Interview, Fireside Chat
Why Building an AI Agent Is Easier Than Deploying One
Strategic Context & Problem Statement
- Procurement historically operates in isolated "boxes" but now touches legal, finance, engineering, and disparate software systems; missing a single email about a two-week delay in part delivery can cause hundreds of millions in damages.
- Incumbent software vendors are limited by their "systems of record," which capture only final results (e.g., a signed price) rather than the complex, unstructured work behind them (30 stakeholder meetings, 500 emails, 20 Excel sheets, 3D modeling).
- 80% of the procurement "job to be done" occurs outside standard ERPs; standard systems only capture the "happy path" (100% of the software market) while ignoring exception handling (20% of the work but 80% of the problem).
The Incumbent vs.
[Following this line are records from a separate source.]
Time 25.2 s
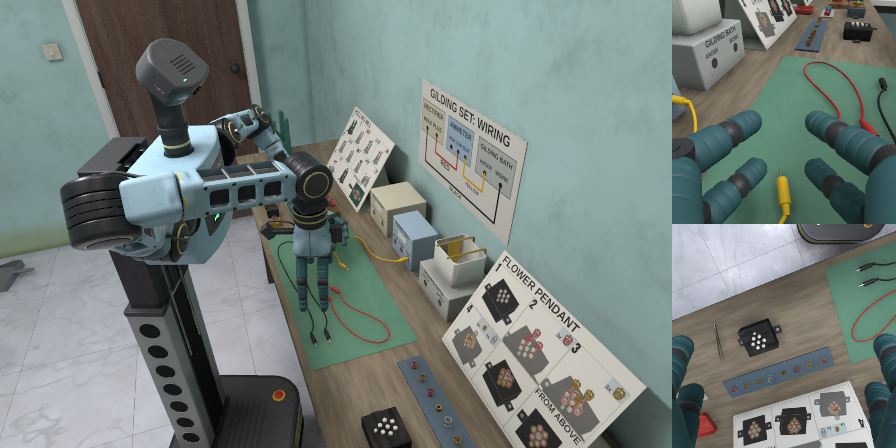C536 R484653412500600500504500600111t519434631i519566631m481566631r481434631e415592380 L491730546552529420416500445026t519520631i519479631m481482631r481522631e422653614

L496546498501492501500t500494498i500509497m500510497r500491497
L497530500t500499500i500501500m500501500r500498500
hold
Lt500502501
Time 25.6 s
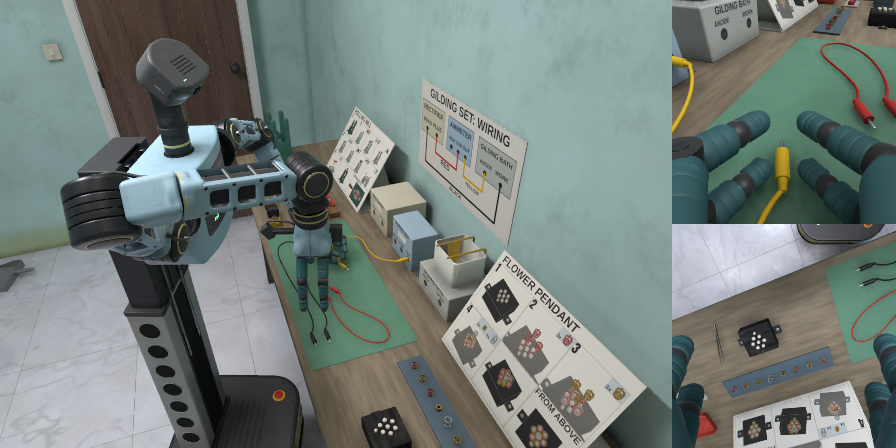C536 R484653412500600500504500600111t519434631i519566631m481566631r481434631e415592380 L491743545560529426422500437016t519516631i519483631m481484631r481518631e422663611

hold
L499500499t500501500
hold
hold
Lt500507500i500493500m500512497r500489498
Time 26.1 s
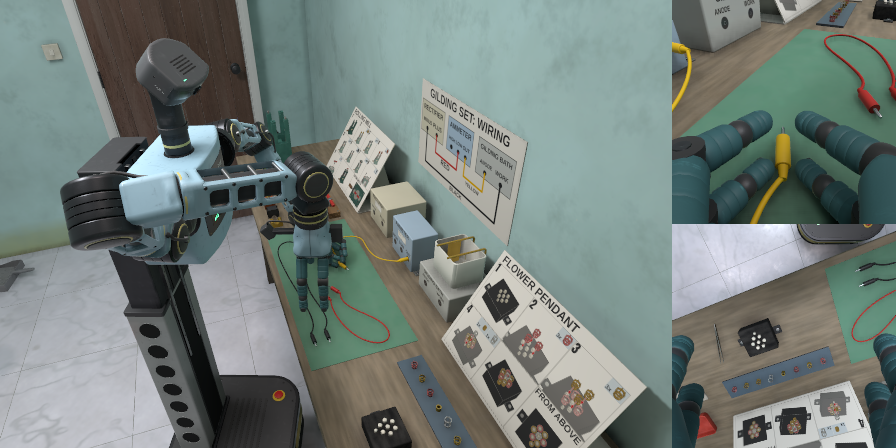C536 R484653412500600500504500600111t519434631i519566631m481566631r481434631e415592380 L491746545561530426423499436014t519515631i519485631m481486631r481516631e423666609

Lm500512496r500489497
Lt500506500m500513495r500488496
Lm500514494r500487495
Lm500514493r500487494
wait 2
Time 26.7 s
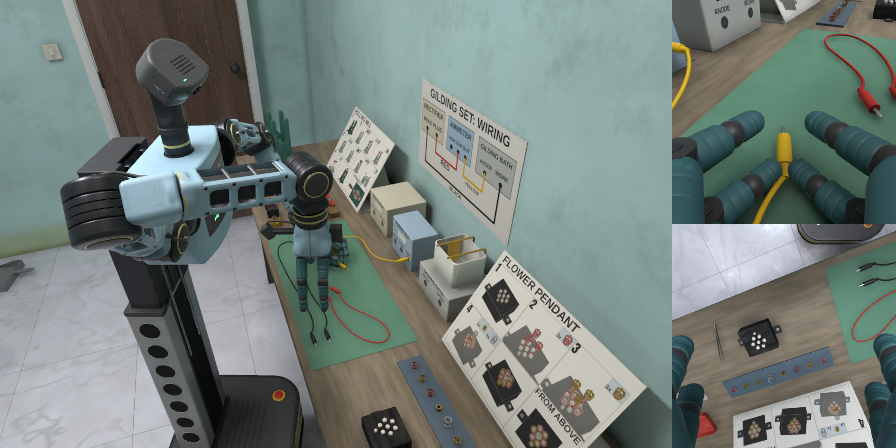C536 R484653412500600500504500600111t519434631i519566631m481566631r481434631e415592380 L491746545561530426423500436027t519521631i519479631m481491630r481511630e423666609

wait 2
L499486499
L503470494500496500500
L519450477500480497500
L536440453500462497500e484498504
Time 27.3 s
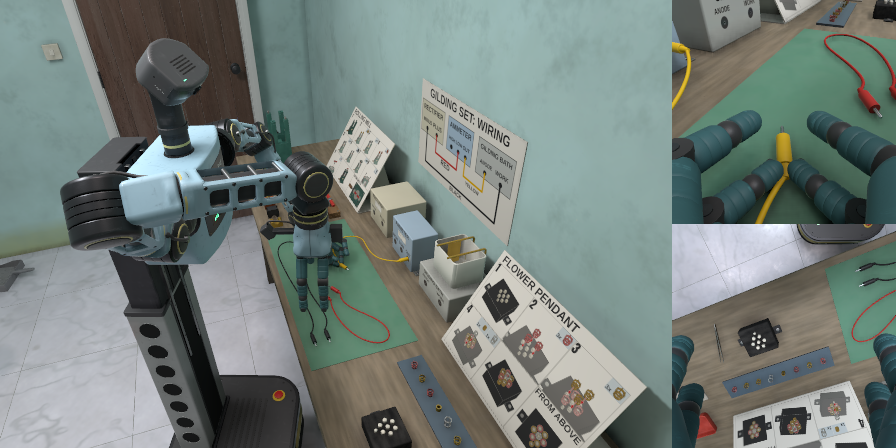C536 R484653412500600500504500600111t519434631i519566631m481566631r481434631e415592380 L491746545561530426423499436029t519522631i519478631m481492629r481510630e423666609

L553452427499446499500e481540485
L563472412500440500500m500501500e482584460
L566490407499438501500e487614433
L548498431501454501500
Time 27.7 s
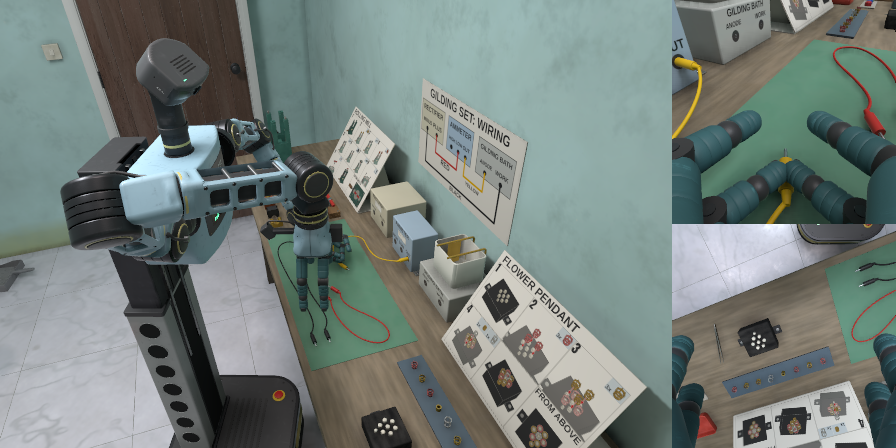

AI-Native Startup Dynamic
- Incumbents struggle to own the end-to-end arc because internal incentives conflict between selling workflow tools (for humans) versus resolving work entirely (autonomous agents).
- Legacy vendors often hold back on advanced agents due to fear of eroding customer trust if they ship premature autonomous features, whereas startups can earn trust through iterative human-in-the-loop adoption.
- A "slap on a chatbot" strategy is insufficient; incumbents often remain stuck in Retrieval Agents (information lookup) and Process Agents (applying strict rules) rather than Policy Agents (judgment-based application) or Principal Agents (strategic relationship management).
- Seema Ambul notes that while incumbents have distribution and trust, they face "classic incumbent issues" where different VPs and orgs sell conflicting products, preventing cohesive end-to-end ownership.
Leo's Multi-Agent Architecture & Capability Spectrum
- Leo deploys a spectrum of four agent types: Retrieval (information), Process (rule-based execution), Policy (judgment application), and Principal (strategic decision-making).
- Direct Procurement (e.g., aircraft, robotics parts): Involves multi-million dollar negotiations, complex 3D model analysis, and long-running agents with experts in the loop; these are not fully autonomous due to high stakes.
- Indirect Procurement (e.g., laptops, MRO parts): Can be fully autonomous for transactions previously ignored (e.g., under $50k) where capacity was lacking, turning "non-negotiated" spend into savings.
- Real-time Intervention: Agents can pop up insights during negotiations (e.g., oil price index up 10%, but product only contains 30% oil, suggesting a 4% price increase cap) to prevent bad deals.
- The company utilizes a multi-agent system where specialized agents (sourcing, RFQ, negotiation, invoice, logistics) communicate to execute tasks end-to-end, mimicking the 8-stakeholder, 3-department, 5-tool complexity of human teams.
Adoption Strategy & Trust Building
- Enterprises do not start with fully autonomous agents due to trust deficits; Leo utilizes a human-in-the-loop approach where humans provide feedback to agents, allowing the system to scale from 10,000 to 100,000+ successful negotiations.
- Customers were convinced to adopt the technology because Leo was "ahead of the curve," pitching problems and solutions before the broader market hype (e.g., ChatGP) matured.
- Customization is handled via a self-service model where 85% of Leo's workforce are engineers; Forward Deployed Engineers (FDEs) focus on automating their own jobs to reduce customization time.
- Internal builds by Fortune 500 companies often fail (reaching only 70% performance) due to poor context, siloed data, and lack of exception handling; the "last 20% of performance" requires the 80% of effort incumbents lack.
Market Dynamics & Future Outlook
- Supplier-AI Integration: Suppliers are currently less advanced than buyers but will adopt agents; Leo aims to push both sides of the transaction onto the same platform, aligning incentives (e.g., faster time-to-market) despite adversarial price negotiations.
- Economic Impact: A 1% increase in procurement savings equals a 10% increase in sales revenue for P&L impact, making procurement a "highly emotional, boring, and high-impact" category with a trillion-dollar opportunity.
- Model Strategy: Leo uses multiple foundation models as commodities but plans to fine-tune specifically for outcomes like "should-cost modeling" and price benchmarking where general models fail on proprietary data.
- Moat Definition: Durability comes from owning the end-to-end work, creating dependencies where the customer relies on the agent for complex tasks, rather than just data assets.
- Upcoming Events: Leo hosted a procurement leaders summit in New York with 100+ C-level attendees; the next event in Munich is expected to grow to 700 participants, driven by frustration with legacy tools that improved efficiency but not the actual user experience.